Collateral estoppel "bars the relitigation of 'an issue of fact or law actually litigated and resolved in a valid court determination essential to the prior judgment.'" Nicotra v CNY Family Care, LLP, 184 AD3d 1191, 1193 (4th Dept 2020) (citation omitted). This doctrine is applicable where "four conditions are fulfilled: (1) the issues in both proceedings are identical, (2) the issue in the prior proceeding was actually litigated and decided, (3) there was a full and fair opportunity to litigate in the prior proceeding, and (4) the issue previously litigated was necessary to support a valid and final judgment on the merits." Id. (citation omitted). "The doctrine of collateral estoppel is based on the principle that a party, or one in privity with a party, should not be allowed to relitigate an issue previously decided against it." Homes v McCrea, 186 AD3d 1043, 1044 (4th Dept 2020). "Whether collateral estoppel applies is . . . a question of law turning on the identity of the issues involved and whether there was a full and fair opportunity to litigate the issue in the prior proceeding." Matter of Guimarales [New York City Bd. of Educ.- Roberts], 68 NY2d 989, 991 (1986). "The party seeking to invoke collateral estoppel has the burden to show the identity of the issues, while the party trying to avoid application of the doctrine must establish the lack of a full and fair opportunity to litigate." Matter of Dunn, 24 NY3d 699, 704 (2015).

Here, there is no question that there was an identity of issues and a full and fair opportunity to litigate when this very action was removed to Bankruptcy Court following Condado's filing. Rather, Condado most ardently takes aim at the ability of the Bankruptcy Court to make determinations on these issues that carry over upon the remand to this Court. Both parties discuss at length the decision rendered by the Bankruptcy Court in this action when this matter was removed to Bankruptcy Court after Condado's voluntary Chapter 11 filing, a filing Condado acknowledges was made for the purpose of avoiding the posting of the undertaking required by this Court in September 2020.

Defendants argue that a full opportunity to litigate was not presented in the Bankruptcy Court because discovery did not occur on the issues determined therein. For the reasons stated elsewhere in this Decision, the Court disagrees that discovery on those issues was warranted or necessary.

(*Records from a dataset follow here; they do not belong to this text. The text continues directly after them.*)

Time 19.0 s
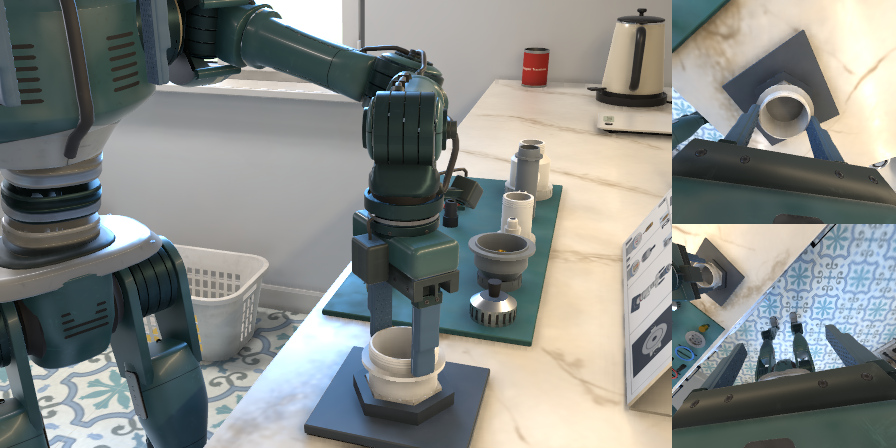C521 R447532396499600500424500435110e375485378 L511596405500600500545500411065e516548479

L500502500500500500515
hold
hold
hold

The doctrine of collateral estoppel applies to bar the relitigation of an issue determined by a Bankruptcy Court. See Bauhouse Group I, Inc. v Kalikow, 190 AD3d 401 (1st Dept 2021); Little Rest Twelve, Inc. v Zajic, 187 AD3d 545 (1st Dept 2020); Breslin Realty Dev. Corp. v Shaw, 72 AD3d 258, 265 (2nd Dept 2010); McNeary v Senecal, 197 AD3d 835, 836 (3rd Dept 1993); Tutor Perini Building Corp., individually and as to Count I of the Complaint, on behalf of all others similarly situated v New York Regional Center, LLC, et al., 2021 WL 965909, *22 (SDNY March 15, 2021). Specifically, a bankruptcy court can resolve issues relating to specific performance. See McNeary, 197 AD3d at 837. Particularly where, as here, the order dismissing the bankruptcy expressly states "that all of its orders would survive the dismissal," as 11 U.S.C. §349(b) permits. United States for Use & Benefit of Island Insulation Servs., Inc. v DCI Danaco Contractors, Inc., No. 07-CV-1165 (SJ), 2008 WL 1148075, at *4 (EDNY Dec. 23, 2008).

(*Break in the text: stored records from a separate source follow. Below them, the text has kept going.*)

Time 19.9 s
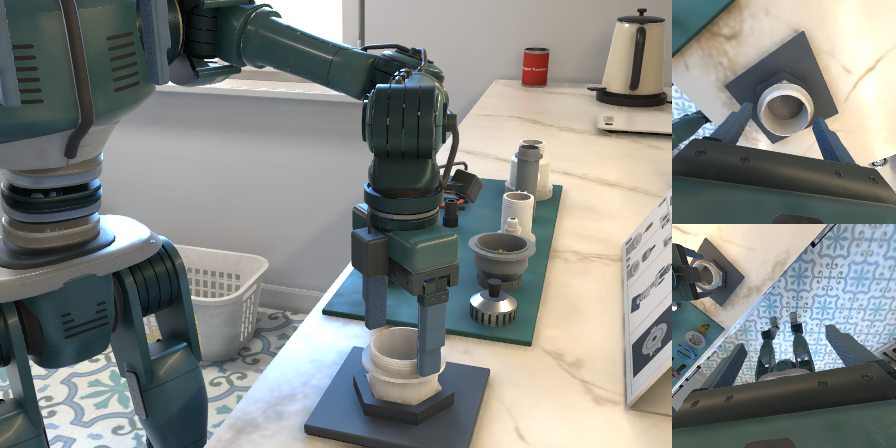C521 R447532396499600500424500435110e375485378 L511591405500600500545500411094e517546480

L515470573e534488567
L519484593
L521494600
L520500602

Here, Defendants were the debtors in the bankruptcy proceedings. In those proceedings, the issue of whether the Agreement was properly terminated pre-bankruptcy had to be determined. The Bankruptcy Court decided the issues presented against Condado after full briefing from counsel and oral argument, and the Bankruptcy Court's determination is entitled to preclusive effect in this case. The Bankruptcy Court decided the very issue at the heart of this litigation: whether Posadas was obligated to deliver goodwill as a condition precedent to closing and answered that question in the negative after the parties were given a full and fair opportunity to be heard. Whether Posadas had the contractual right to terminate the Agreement because Condado had breached was dispositive of whether the Bankruptcy Court could dismiss Condado's petition, and thus that issue had to be determined by the Bankruptcy Court. Moreover, the Bankruptcy Court had jurisdiction to enter an order determining that- because the Agreement had terminated pre-petition- Condado had no rights under 11 U.S.C. §108. The Bankruptcy Court also had jurisdiction over this case after Condado removed it as it related to the bankruptcy case.

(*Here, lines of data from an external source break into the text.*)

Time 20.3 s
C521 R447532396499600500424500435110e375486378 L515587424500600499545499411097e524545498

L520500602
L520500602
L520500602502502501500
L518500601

As such, the Court herein need only determine whether Posadas has established prima facie entitlement to summary judgment and whether Condado's affirmative defenses prevent judgment in favor of Posadas.

Posadas has established prima facie entitlement to summary judgment. As to the Closing date and time, this Court is in agreement with the findings of the Bankruptcy Court. See In re Condado Plaza Acquisition LLC, No 20-12094 (MEW), 2020 WL 6038813, at *10 (Bankr. SDNY Oct. 9, 2020). Posadas noticed the Closing for May 11, 2020, and the Closing did not occur as required. The May 11 Closing Date was calculated correctly under the terms of the Third Amendment to the Agreement. Time was unambiguously of the essence pursuant to the Agreement:

SECTION 14.21. Time is of the Essence. Seller and Buyer agree that time is of the essence with respect to the obligations of Seller and Buyer under this Agreement.
Agreement, §14.21 (Doc. #210).

The Agreement further provides that "[t]he Closing Date shall in no event occur later than the later of (i) the Outside Closing Date and (ii) the Buyer's Outside Closing Date, as applicable, unless agreed in writing by the parties hereto." Id. at §2.3(a). Moreover the Second Amendment provides:

Waiver of Closing Condition. Buyer hereby agrees that (i) Buyer has waived all conditions precedent to Closing, and (ii) notwithstanding anything to the contrary contained in the Purchase Agreement (including without limitation, Section 14.5(b)), in the event that the Closing does not occur on the New Scheduled Closing Date, (x) Escrow Agent shall immediately release the Earnest Money to Seller and (y) Buyer shall not have any right to object to the release of the Earnest Money to Seller.
Second Amendment, §2.

Posadas has established a prima facie case as to whether time was of the essence.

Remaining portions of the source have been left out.